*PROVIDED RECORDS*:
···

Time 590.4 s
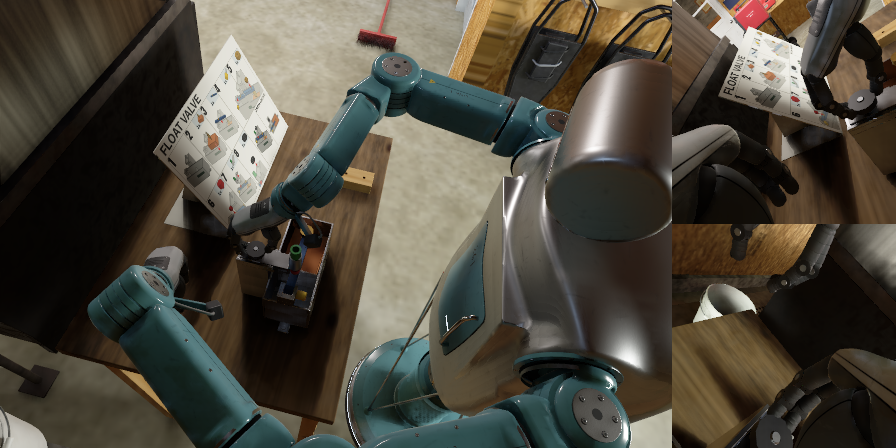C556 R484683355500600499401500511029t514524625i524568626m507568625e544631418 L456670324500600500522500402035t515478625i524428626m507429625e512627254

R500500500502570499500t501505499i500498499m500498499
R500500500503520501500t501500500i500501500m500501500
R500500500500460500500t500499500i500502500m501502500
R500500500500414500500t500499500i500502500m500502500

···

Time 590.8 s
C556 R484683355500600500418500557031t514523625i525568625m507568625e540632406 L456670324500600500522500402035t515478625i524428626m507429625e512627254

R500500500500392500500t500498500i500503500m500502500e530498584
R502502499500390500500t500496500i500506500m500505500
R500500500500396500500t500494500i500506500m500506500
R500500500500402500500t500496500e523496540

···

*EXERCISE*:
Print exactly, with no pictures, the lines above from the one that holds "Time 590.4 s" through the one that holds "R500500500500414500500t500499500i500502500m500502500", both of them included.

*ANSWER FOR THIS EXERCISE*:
Time 590.4 s
C556 R484683355500600499401500511029t514524625i524568626m507568625e544631418 L456670324500600500522500402035t515478625i524428626m507429625e512627254

R500500500502570499500t501505499i500498499m500498499
R500500500503520501500t501500500i500501500m500501500
R500500500500460500500t500499500i500502500m501502500
R500500500500414500500t500499500i500502500m500502500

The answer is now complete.